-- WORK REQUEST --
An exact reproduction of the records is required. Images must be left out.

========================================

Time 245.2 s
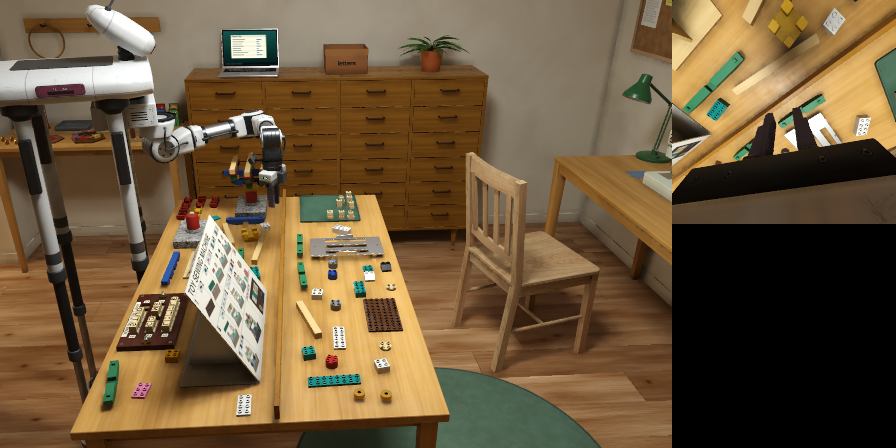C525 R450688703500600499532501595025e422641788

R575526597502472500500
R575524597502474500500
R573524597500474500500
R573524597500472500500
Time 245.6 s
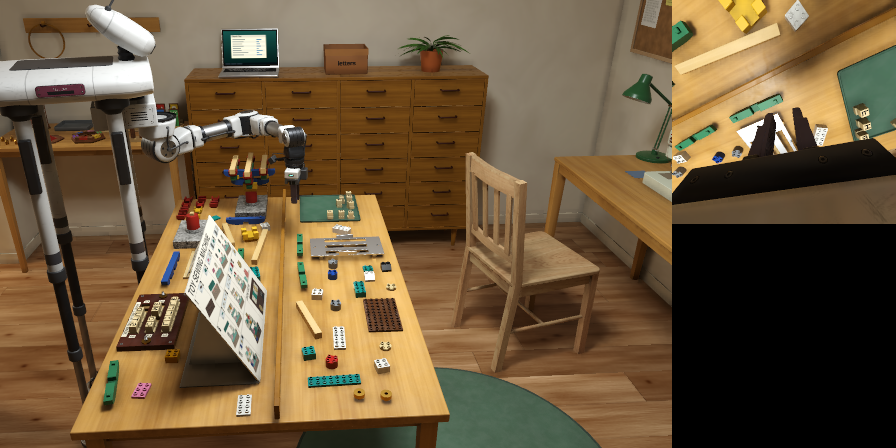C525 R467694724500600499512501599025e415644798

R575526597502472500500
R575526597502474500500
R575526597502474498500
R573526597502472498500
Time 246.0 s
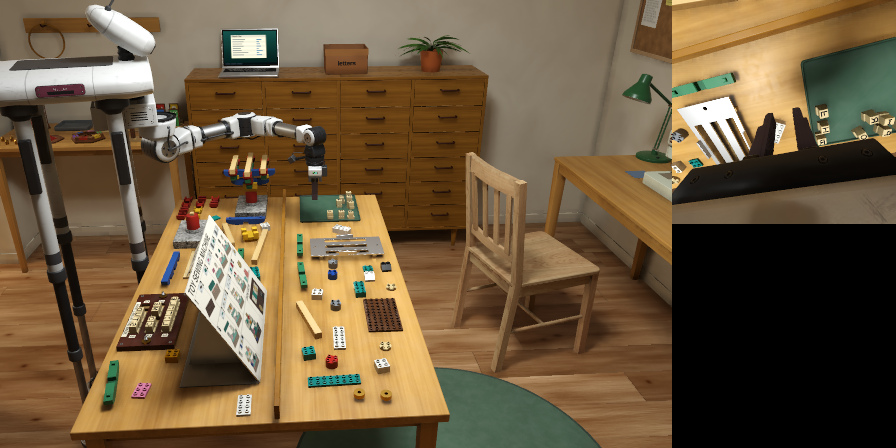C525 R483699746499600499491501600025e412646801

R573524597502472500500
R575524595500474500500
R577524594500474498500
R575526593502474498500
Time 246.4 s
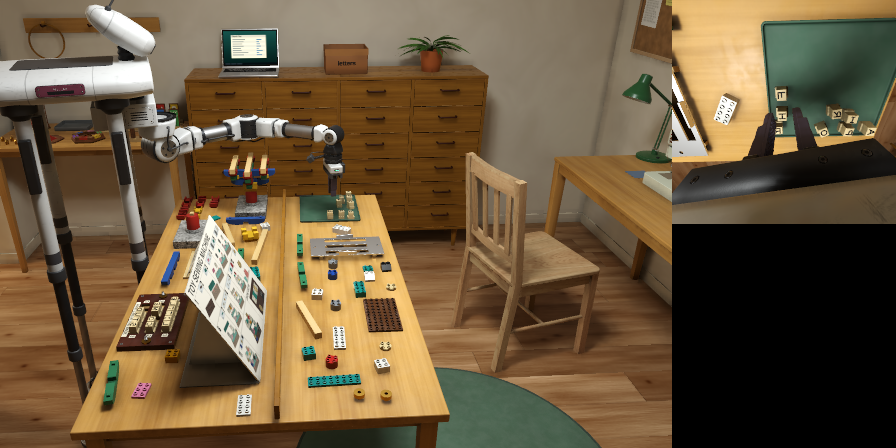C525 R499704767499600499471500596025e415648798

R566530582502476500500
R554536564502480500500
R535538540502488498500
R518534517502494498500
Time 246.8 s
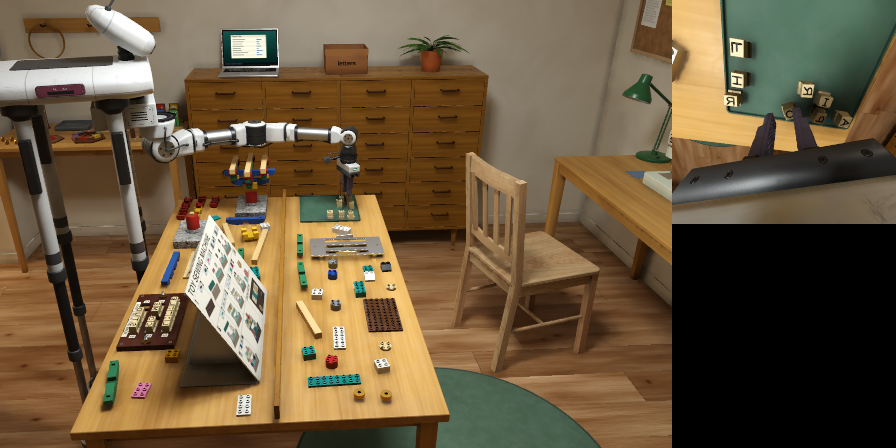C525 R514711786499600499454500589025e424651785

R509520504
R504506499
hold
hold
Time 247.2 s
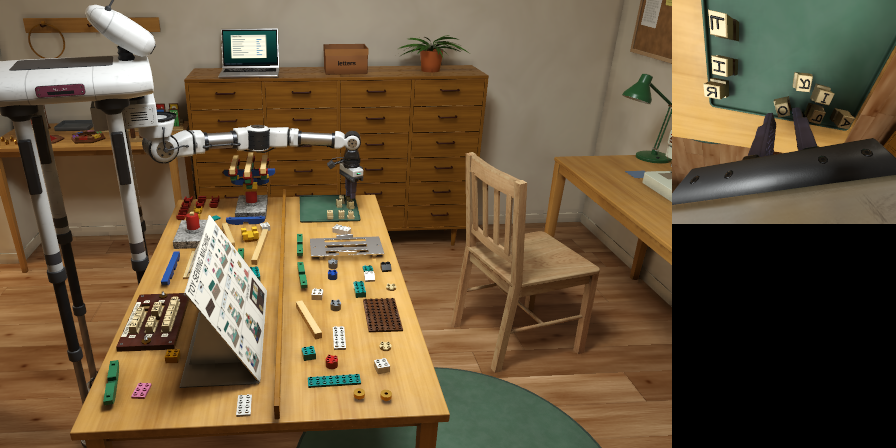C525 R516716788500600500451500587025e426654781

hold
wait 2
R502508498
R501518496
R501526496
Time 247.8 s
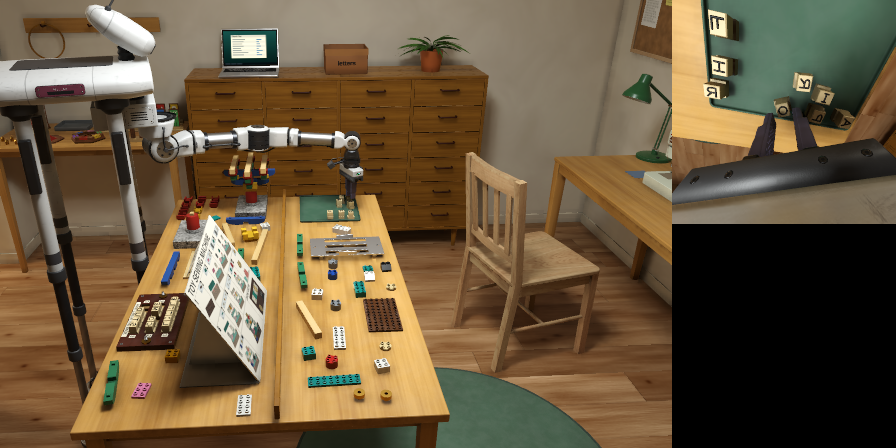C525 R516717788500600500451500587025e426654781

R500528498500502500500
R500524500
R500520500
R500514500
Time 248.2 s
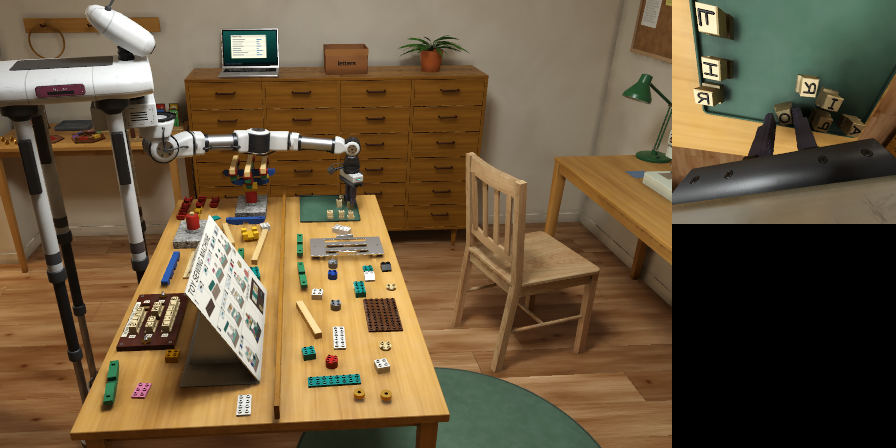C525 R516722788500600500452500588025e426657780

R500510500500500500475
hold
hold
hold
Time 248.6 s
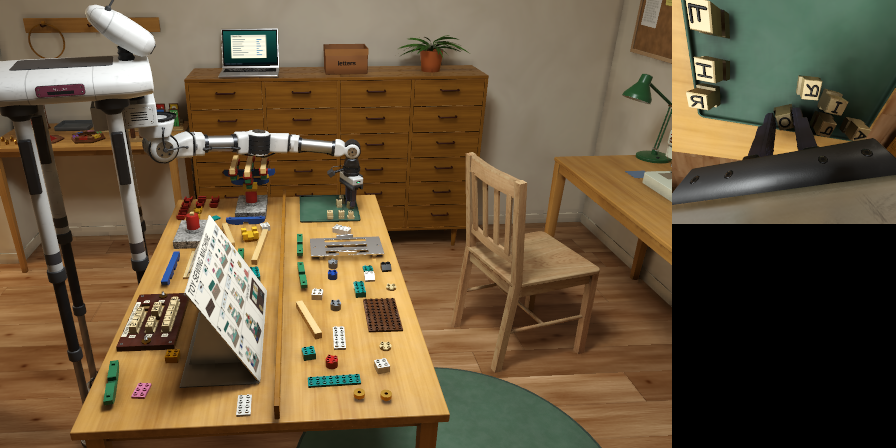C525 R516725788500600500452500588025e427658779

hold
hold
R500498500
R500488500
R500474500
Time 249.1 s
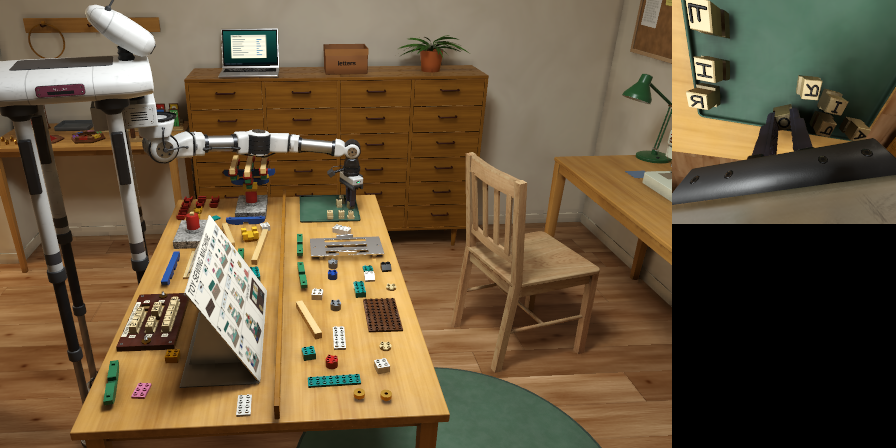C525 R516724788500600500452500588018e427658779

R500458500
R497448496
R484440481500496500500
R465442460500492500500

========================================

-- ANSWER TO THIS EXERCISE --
Time 245.2 s
C525 R450688703500600499532501595025e422641788

R575526597502472500500
R575524597502474500500
R573524597500474500500
R573524597500472500500
Time 245.6 s
C525 R467694724500600499512501599025e415644798

R575526597502472500500
R575526597502474500500
R575526597502474498500
R573526597502472498500
Time 246.0 s
C525 R483699746499600499491501600025e412646801

R573524597502472500500
R575524595500474500500
R577524594500474498500
R575526593502474498500
Time 246.4 s
C525 R499704767499600499471500596025e415648798

R566530582502476500500
R554536564502480500500
R535538540502488498500
R518534517502494498500
Time 246.8 s
C525 R514711786499600499454500589025e424651785

R509520504
R504506499
hold
hold
Time 247.2 s
C525 R516716788500600500451500587025e426654781

hold
wait 2
R502508498
R501518496
R501526496
Time 247.8 s
C525 R516717788500600500451500587025e426654781

R500528498500502500500
R500524500
R500520500
R500514500
Time 248.2 s
C525 R516722788500600500452500588025e426657780

R500510500500500500475
hold
hold
hold
Time 248.6 s
C525 R516725788500600500452500588025e427658779

hold
hold
R500498500
R500488500
R500474500
Time 249.1 s
C525 R516724788500600500452500588018e427658779

R500458500
R497448496
R484440481500496500500
R465442460500492500500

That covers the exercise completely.